18th August 2022
20 exaFLOP supercomputer proposed for 2025
The U.S. Department of Energy (DOE) has published a request for information from computer hardware and software vendors to assist in the planning, design, and commission of next-generation supercomputing systems.
The DOE request calls for computing systems in the 2025–2030 timeframe that are five to 10 times faster than those currently available and/or able to perform more complex applications in "data science, artificial intelligence, edge deployments at facilities, and science ecosystem problems, in addition to traditional modelling and simulation applications."
U.S. and Slovakia-based company Tachyum has now responded with its proposal for a 20 exaFLOP system. This would be based on Prodigy, its flagship product and described as the world's first "universal" processor. According to Tachyum, the chip integrates 128 64-bit compute cores running at 5.7 GHz and combining the functionality of a CPU, GPU, and TPU into a single device with homogeneous architecture. This allows Prodigy to deliver performance at up to 4x that of the highest performing x86 processors (for cloud workloads) and 3x that of the highest performing GPU for HPC and 6x for AI applications.

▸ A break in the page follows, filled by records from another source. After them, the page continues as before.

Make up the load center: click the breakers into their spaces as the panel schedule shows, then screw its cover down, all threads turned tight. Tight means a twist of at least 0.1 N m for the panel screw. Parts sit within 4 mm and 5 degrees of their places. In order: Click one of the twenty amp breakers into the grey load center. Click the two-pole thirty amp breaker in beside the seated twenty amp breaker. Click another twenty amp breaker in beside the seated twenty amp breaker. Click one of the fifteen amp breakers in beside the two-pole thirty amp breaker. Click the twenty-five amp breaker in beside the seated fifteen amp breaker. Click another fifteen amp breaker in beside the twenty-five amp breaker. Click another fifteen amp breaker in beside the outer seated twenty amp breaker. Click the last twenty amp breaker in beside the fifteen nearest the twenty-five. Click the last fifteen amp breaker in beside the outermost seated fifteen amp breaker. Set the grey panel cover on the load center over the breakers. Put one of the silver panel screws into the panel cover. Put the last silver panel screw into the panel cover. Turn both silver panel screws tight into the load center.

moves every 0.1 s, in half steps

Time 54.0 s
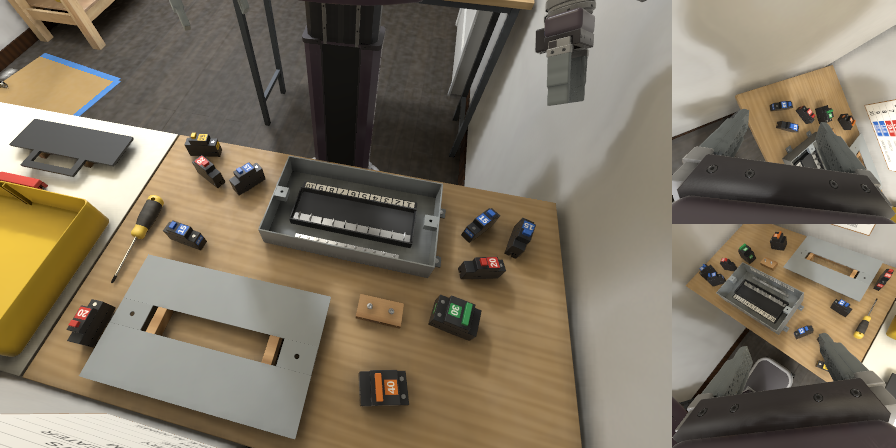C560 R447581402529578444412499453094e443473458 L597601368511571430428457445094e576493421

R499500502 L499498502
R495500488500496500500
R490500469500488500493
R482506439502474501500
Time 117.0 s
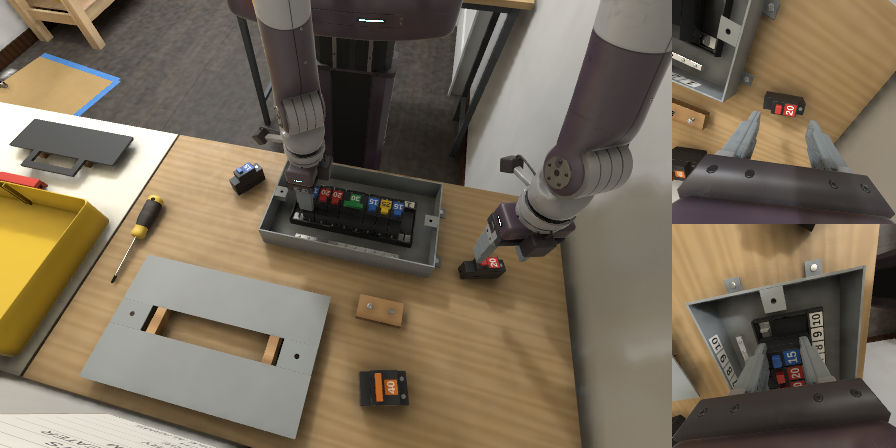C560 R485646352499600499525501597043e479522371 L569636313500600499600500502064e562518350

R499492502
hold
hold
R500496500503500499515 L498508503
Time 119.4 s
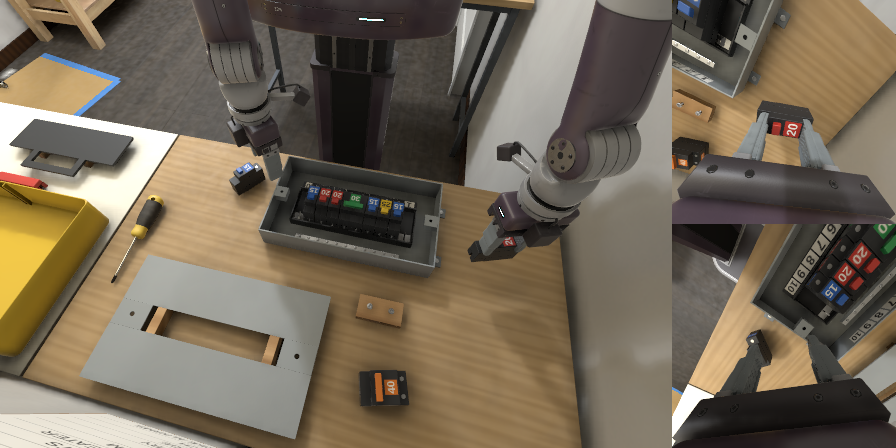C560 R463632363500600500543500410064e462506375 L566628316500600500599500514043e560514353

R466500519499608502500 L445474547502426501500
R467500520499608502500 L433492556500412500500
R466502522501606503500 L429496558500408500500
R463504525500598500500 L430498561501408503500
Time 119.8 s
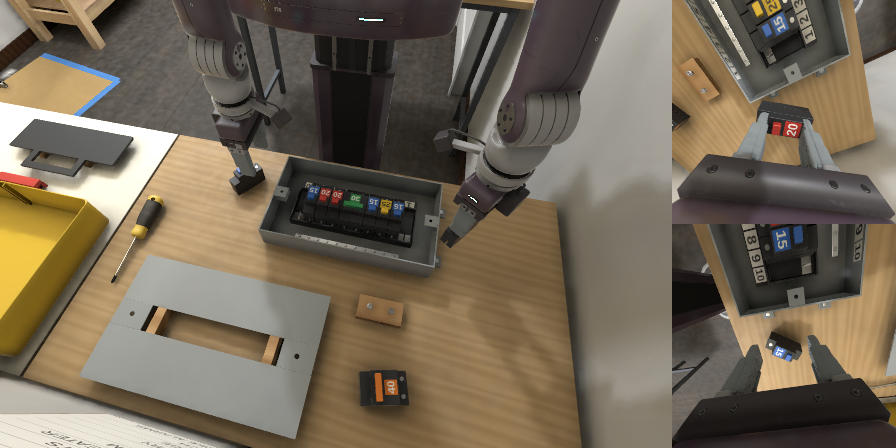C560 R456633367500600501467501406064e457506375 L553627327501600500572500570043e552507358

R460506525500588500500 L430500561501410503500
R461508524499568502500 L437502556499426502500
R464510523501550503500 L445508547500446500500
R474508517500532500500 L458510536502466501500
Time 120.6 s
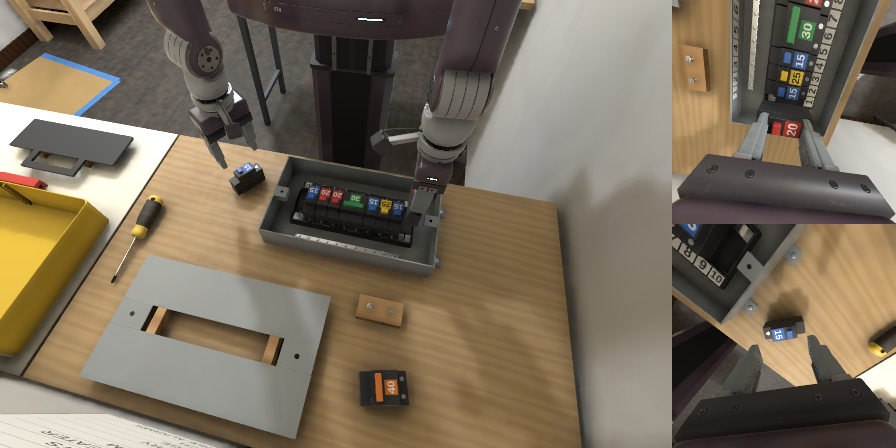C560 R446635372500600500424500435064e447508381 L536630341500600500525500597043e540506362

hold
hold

"Tachyum's revolutionary design could deliver strategic superiority to the United States and its Department of Energy's National Nuclear Security Administration," said Dr. Radoslav Danilak, the founder and CEO of Tachyum. "In addition, it will provide high performance, low total cost of ownership, low energy consumption, ease of deployment and low maintenance. The DOE should be particularly interested in the carbon footprint reduction, as both a matter of environmental stewardship and national security."
A supercomputer running at 20 exaFLOPS would be unprecedented in terms of raw computing speed, reducing complex simulation times from months down to a matter of days. Tachyum is developing an even faster chip called the Prodigy 2 that could be ready by 2025.
In addition, the DOE is requesting energy efficient systems "within a power envelope of 20-60 MW." Tachyum believes it can meet this challenging requirement thanks to its Prodigy processor, which it says will require 10 times less energy than Intel Xeon systems. With data centres consuming 4% of global electricity, predicted to be 10% by 2030, the Prodigy Universal Processor could prove critical in enabling worldwide data capacities to continue growing in a sustainable way.
Tachyum has a manufacturing facility in Bratislava, Slovakia, where it claims the system can be produced at a cost per MIPS (Millions of Instructions per Second) that is three times lower than existing machines. The chip's unique architecture means that during off peak hours, data centre servers could be seamlessly and dynamically switched to AI workloads – eliminating the need for expensive, dedicated AI hardware.
Less than three months have passed since official confirmation of the world's first exascale supercomputer and already a proposal is being made for a machine with 20 times that speed. If deployed by 2025, it would be yet another exponential leap in processing power – continuing the long-term trend that could see the first zettaFLOP supercomputer by 2036.